Now a function is Riemann integrable if and only if its set of discontinuities is of Lebesgue measure zero. And the set of discontinuities of $$1_E$$ is equal to the boundary of $$E$$. So this is equivalent to asking, under what circumstances does the boundary of a set $$E$$ have measure zero? $$E$$ having measure zero isn't a strong enough condition, because a set of measure zero could have a boundary of positive measure. So what condition does $$E$$ need to satisfy?

And what is the Sigma algebra generated by sets with Riemann integrable characteristic functions?

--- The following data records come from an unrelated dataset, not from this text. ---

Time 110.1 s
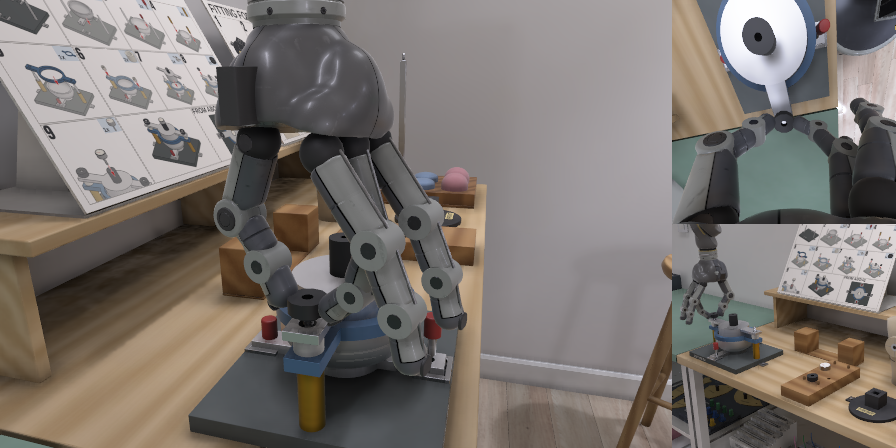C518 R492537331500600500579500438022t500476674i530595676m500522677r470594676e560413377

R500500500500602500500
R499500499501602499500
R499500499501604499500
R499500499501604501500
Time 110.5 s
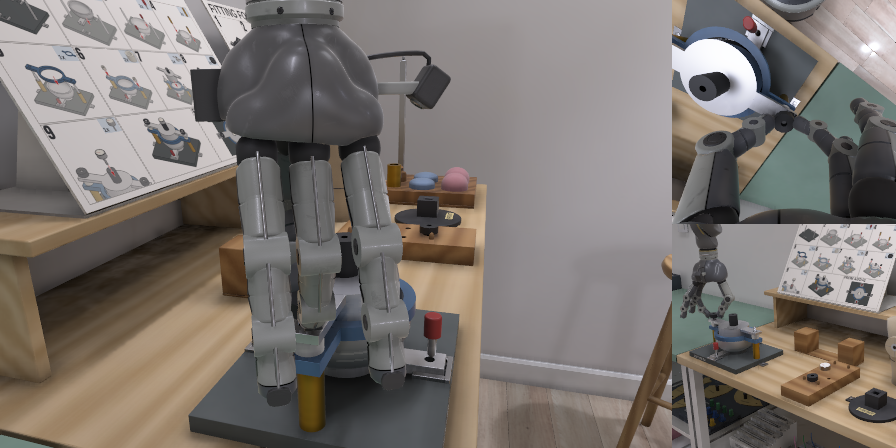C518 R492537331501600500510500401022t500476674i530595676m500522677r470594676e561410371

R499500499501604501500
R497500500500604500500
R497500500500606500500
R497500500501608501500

• don't you mean the boundary, not the closure? For $E=[0,1/2]$ the characteristic function should be Riemann integrable, although its closure (which is $E$ itself) has most definetely positive lebesque measure – Enkidu Oct 31 '18 at 13:23
• Don't have the answer, but yes the rationals in [a, b] are a set of Lebesgue measure zero whose closure is [a, b]. – Tom Collinge Oct 31 '18 at 13:25
• well, the obvious answer you already gave yourself: if and only if the boundary of your set contains an open set. adn that should be actually equivalent to the boundary of your set being descrete. however, since that seems a little bit fiddely with definitions i am not too keen on posting that answer, but I will do so as soon as i think of a nice argument. – Enkidu Oct 31 '18 at 13:35
• @Enkidu You're saying that the characteristic function of a set is Riemann integrable if and only if its boundary has a non-empty open subset? But the boundary of $[0,1]$ is just the set containing $0$ and $1$, which has no non-empty open subset, yet it's characteristic function is Riemann integrable. – Keshav Srinivasan Oct 31 '18 at 13:42
• sorry, meant NOT Riemann integrable – Enkidu Oct 31 '18 at 13:48

This Wikipedia article answers my question:

An indicator function of a bounded set is Riemann-integrable if and only if the set is Jordan measurable.

I don't know what the proof of that is though.

Well lets just consider $$X=\delta E$$. If this contains an open set, it is obviously not integrable, since your incontinuities contain an open set, which contains an interval, and hence has positive lebesque measure.

In the other direction, assume the characteristic function is not Riemann integrable, i.e. your boundary does not have measure zero, and since it is closed, it is actually measurable! Hence a generating measurable set with positive measure is contained in $$X$$. But those generating sets are precisely the open sets!

Also, pls forgive me if I forgot some intricacies with the definition of the lebesque sigma algebra. been some time since I did measure theory.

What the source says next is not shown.